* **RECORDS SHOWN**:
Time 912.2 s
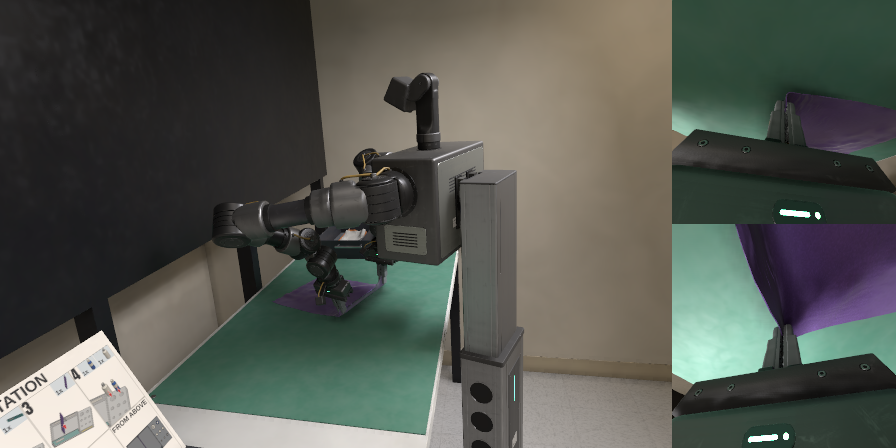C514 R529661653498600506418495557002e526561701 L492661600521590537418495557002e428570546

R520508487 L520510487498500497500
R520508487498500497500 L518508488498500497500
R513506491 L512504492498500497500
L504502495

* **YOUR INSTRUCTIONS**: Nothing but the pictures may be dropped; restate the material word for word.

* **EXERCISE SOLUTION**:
Time 912.2 s
C514 R529661653498600506418495557002e526561701 L492661600521590537418495557002e428570546

R520508487 L520510487498500497500
R520508487498500497500 L518508488498500497500
R513506491 L512504492498500497500
L504502495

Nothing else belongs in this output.